Wang Jonathan X, Sullivan Delaney K, Wells Alex C, Chen Jonathan H
Department of Medicine, Stanford University School of Medicine, Stanford, California, USA.
JAMIA Open. 2020 Jun 28;3(2):216-224. doi: 10.1093/jamiaopen/ooaa021. eCollection 2020 Jul.
This study assesses whether neural networks trained on electronic health record (EHR) data can anticipate what individual clinical orders and existing institutional order set templates clinicians will use more accurately than existing decision support tools.
We process 57 624 patients worth of clinical event EHR data from 2008 to 2014. We train a feed-forward neural network (ClinicNet) and logistic regression applied to the traditional problem structure of predicting individual clinical items as well as our proposed workflow of predicting existing institutional order set template usage.
ClinicNet predicts individual clinical orders (precision = 0.32, recall = 0.47) better than existing institutional order sets (precision = 0.15, recall = 0.46).

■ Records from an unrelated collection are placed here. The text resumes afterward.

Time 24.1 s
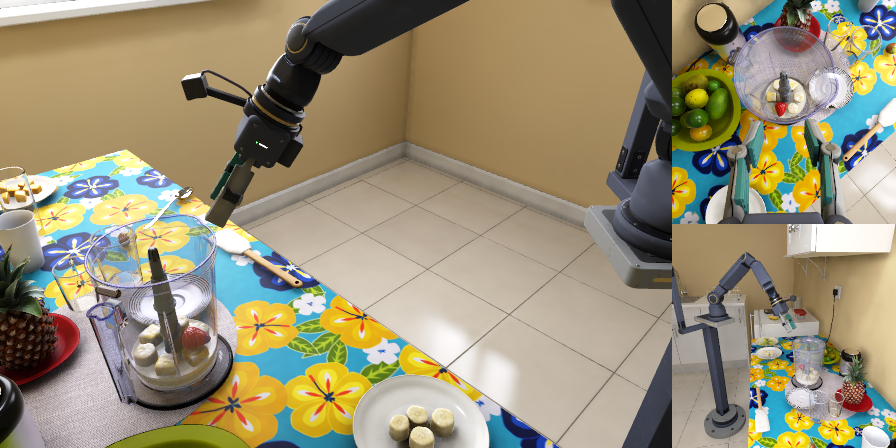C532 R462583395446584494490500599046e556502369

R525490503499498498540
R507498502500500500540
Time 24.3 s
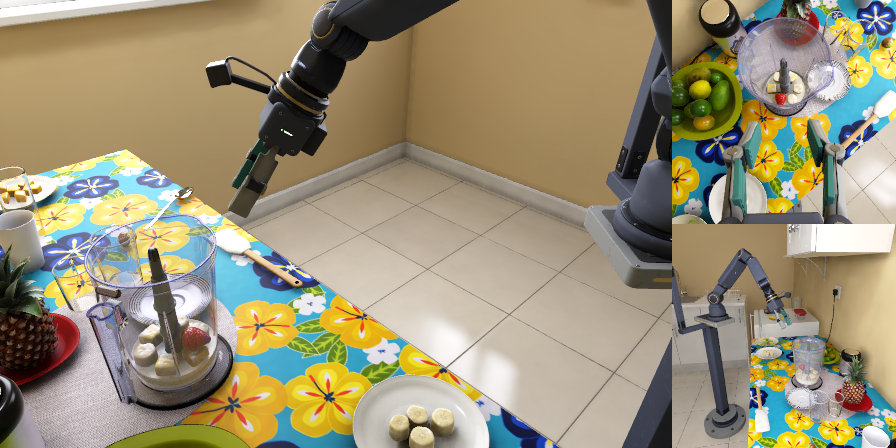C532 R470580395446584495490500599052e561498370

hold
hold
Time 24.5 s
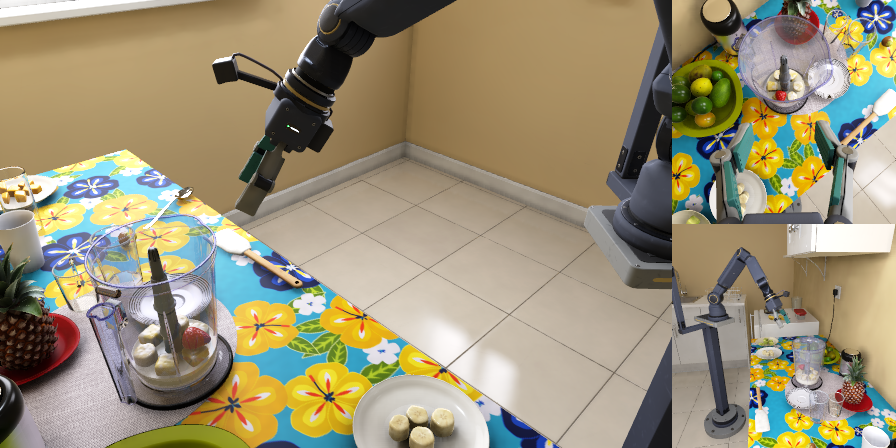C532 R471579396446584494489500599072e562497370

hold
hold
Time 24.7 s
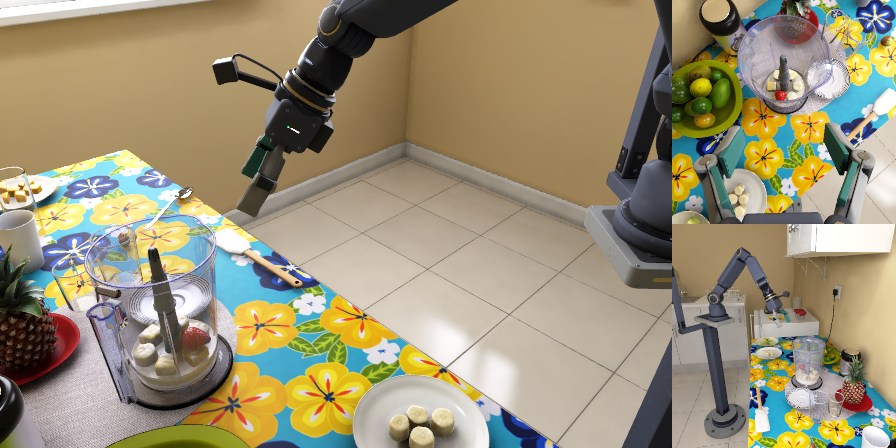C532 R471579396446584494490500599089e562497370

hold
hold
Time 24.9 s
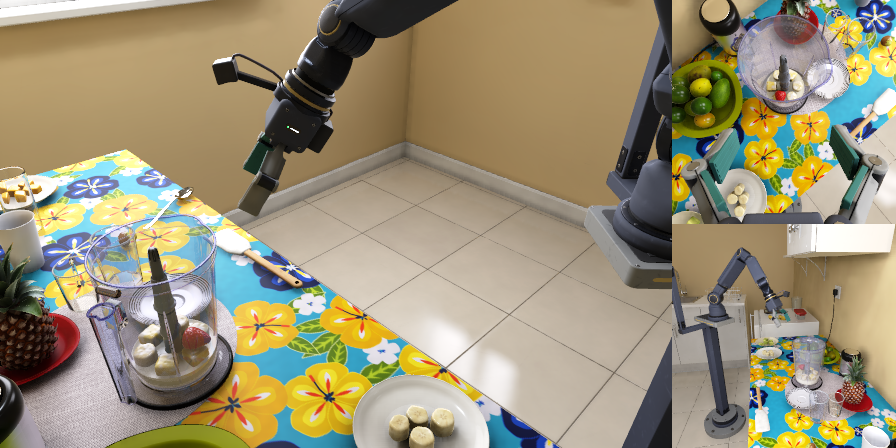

The ClinicNet model predicts clinician usage of existing institutional order sets (avg. precision = 0.31) with higher average precision than a baseline of order set usage frequencies (avg. precision = 0.20) or a logistic regression model (avg. precision = 0.12).
Machine learning methods can predict clinical decision-making patterns with greater accuracy and less manual effort than existing static order set templates. This can streamline existing clinical workflows, but may not fit if historical clinical ordering practices are incorrect. For this reason, manually authored content such as order set templates remain valuable for the purposeful design of care pathways. ClinicNet's capability of predicting such personalized order set templates illustrates the potential of combining both top-down and bottom-up approaches to delivering clinical decision support content.

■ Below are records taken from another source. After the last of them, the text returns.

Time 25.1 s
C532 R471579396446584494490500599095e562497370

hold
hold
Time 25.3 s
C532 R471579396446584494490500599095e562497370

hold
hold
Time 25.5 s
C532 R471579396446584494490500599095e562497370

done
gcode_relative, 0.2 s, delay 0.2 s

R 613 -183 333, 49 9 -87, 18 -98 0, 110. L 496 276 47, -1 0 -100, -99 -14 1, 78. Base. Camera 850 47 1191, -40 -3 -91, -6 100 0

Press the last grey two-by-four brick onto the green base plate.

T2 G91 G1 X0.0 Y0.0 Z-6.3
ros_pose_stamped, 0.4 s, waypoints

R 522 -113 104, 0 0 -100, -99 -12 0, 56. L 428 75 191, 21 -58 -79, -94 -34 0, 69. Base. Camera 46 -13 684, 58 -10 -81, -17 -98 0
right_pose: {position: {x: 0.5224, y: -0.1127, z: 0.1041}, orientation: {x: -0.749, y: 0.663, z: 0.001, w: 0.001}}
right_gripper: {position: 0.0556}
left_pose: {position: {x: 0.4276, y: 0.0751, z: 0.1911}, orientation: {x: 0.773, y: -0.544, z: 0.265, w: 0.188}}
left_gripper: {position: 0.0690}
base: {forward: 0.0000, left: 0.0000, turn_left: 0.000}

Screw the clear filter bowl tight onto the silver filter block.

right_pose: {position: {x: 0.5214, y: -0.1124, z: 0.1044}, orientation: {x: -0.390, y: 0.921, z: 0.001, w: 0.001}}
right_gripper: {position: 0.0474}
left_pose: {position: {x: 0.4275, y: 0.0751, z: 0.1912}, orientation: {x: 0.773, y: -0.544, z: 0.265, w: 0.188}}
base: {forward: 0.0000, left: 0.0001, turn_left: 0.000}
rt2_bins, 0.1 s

ClinicNet illustrates the capability for machine learning methods applied to the EHR to anticipate both individual clinical orders and existing order set templates, which has the potential to improve upon current standards of practice in clinical order entry.

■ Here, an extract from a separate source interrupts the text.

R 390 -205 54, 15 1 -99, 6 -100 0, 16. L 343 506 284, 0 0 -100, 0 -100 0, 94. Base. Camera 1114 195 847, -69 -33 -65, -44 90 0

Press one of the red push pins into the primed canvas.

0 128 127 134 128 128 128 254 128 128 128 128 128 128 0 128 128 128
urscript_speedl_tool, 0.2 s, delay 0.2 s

本研究评估基于电子健康记录(EHR)数据训练的神经网络是否能够比现有决策支持工具更准确地预测临床医生将使用的个体临床医嘱和现有机构医嘱集模板。
我们处理了2008年至2014年期间57624例患者的临床事件EHR数据。我们训练了一个前馈神经网络(ClinicNet),并将逻辑回归应用于预测个体临床项目的传统问题结构以及我们提出的预测现有机构医嘱集模板使用情况的工作流程。
ClinicNet在预测个体临床医嘱方面(精确率=0.32,召回率=0.47)比现有机构医嘱集(精确率=0.15,召回率=0.46)表现更好。ClinicNet模型预测临床医生对现有机构医嘱集的使用情况(平均精确率=0.31),其平均精确率高于医嘱集使用频率基线(平均精确率=0.20)或逻辑回归模型(平均精确率=0.12)。
与现有的静态医嘱集模板相比,机器学习方法能够以更高的准确性和更少的人工工作量预测临床决策模式。这可以简化现有的临床工作流程,但如果历史临床医嘱实践不正确则可能不适用。因此,诸如医嘱集模板等人工编写的内容对于有目的的护理路径设计仍然很有价值。ClinicNet预测此类个性化医嘱集模板的能力说明了结合自上而下和自下而上方法来提供临床决策支持内容的潜力。
ClinicNet展示了将机器学习方法应用于EHR以预测个体临床医嘱和现有医嘱集模板的能力,这有可能改进当前临床医嘱录入的实践标准。